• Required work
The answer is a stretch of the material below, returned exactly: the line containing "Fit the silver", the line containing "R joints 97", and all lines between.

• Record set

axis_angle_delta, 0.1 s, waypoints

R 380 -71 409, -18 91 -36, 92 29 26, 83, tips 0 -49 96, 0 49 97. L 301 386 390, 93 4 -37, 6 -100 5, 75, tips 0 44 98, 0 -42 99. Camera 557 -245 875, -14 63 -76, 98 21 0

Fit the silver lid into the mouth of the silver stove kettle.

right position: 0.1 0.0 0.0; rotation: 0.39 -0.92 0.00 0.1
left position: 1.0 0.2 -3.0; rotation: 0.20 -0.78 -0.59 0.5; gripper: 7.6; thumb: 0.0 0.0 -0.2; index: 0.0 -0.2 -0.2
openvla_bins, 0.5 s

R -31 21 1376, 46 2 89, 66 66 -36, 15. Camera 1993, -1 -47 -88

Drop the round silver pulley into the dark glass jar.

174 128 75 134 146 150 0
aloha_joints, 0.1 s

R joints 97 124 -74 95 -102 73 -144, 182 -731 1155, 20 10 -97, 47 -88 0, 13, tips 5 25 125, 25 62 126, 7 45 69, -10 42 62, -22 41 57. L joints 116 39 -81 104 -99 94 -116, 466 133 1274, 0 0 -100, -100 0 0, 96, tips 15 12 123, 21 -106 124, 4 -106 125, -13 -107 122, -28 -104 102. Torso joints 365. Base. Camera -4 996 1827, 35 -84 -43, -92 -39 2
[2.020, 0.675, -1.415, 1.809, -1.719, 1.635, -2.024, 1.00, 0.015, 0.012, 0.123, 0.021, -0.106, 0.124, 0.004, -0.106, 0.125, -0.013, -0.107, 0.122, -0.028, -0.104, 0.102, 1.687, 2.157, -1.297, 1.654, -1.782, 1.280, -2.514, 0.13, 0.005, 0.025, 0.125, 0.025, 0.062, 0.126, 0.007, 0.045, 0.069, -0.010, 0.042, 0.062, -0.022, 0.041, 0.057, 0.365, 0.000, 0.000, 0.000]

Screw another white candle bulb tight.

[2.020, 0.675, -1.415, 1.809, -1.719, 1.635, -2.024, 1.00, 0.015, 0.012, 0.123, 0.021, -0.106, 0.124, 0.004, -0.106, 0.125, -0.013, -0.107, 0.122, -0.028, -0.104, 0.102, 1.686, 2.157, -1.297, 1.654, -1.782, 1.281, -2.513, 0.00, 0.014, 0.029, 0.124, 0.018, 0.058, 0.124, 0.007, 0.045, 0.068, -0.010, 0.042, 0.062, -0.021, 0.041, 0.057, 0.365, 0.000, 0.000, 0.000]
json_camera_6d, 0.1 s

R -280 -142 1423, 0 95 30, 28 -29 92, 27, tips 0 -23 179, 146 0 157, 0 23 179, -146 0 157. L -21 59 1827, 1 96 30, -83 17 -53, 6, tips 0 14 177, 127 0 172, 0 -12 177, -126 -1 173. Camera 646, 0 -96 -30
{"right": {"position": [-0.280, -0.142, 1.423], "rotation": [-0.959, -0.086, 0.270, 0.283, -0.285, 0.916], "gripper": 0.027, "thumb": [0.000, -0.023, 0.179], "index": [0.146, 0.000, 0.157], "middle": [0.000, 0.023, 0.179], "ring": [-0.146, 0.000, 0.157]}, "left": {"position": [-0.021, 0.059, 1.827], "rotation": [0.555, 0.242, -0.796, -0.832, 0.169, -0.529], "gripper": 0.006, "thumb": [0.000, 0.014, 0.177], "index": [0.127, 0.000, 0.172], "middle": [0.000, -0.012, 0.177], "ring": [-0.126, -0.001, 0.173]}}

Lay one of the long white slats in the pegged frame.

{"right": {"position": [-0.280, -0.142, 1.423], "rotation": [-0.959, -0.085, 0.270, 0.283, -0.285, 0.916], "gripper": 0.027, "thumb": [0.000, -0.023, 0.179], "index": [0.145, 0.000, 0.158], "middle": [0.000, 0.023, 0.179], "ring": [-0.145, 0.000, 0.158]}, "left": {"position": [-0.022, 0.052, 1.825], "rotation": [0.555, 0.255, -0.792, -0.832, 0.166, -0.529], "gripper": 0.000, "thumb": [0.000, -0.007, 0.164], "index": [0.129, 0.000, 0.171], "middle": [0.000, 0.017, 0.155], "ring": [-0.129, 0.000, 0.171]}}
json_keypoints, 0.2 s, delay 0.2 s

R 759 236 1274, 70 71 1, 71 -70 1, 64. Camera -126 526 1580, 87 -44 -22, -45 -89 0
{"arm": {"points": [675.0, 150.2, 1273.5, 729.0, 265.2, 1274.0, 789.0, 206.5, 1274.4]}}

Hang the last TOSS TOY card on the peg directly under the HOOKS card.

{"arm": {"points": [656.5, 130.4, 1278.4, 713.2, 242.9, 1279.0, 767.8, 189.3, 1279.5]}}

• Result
Fit the silver lid into the mouth of the silver stove kettle.

right position: 0.1 0.0 0.0; rotation: 0.39 -0.92 0.00 0.1
left position: 1.0 0.2 -3.0; rotation: 0.20 -0.78 -0.59 0.5; gripper: 7.6; thumb: 0.0 0.0 -0.2; index: 0.0 -0.2 -0.2
openvla_bins, 0.5 s

R -31 21 1376, 46 2 89, 66 66 -36, 15. Camera 1993, -1 -47 -88

Drop the round silver pulley into the dark glass jar.

174 128 75 134 146 150 0
aloha_joints, 0.1 s

R joints 97 124 -74 95 -102 73 -144, 182 -731 1155, 20 10 -97, 47 -88 0, 13, tips 5 25 125, 25 62 126, 7 45 69, -10 42 62, -22 41 57. L joints 116 39 -81 104 -99 94 -116, 466 133 1274, 0 0 -100, -100 0 0, 96, tips 15 12 123, 21 -106 124, 4 -106 125, -13 -107 122, -28 -104 102. Torso joints 365. Base. Camera -4 996 1827, 35 -84 -43, -92 -39 2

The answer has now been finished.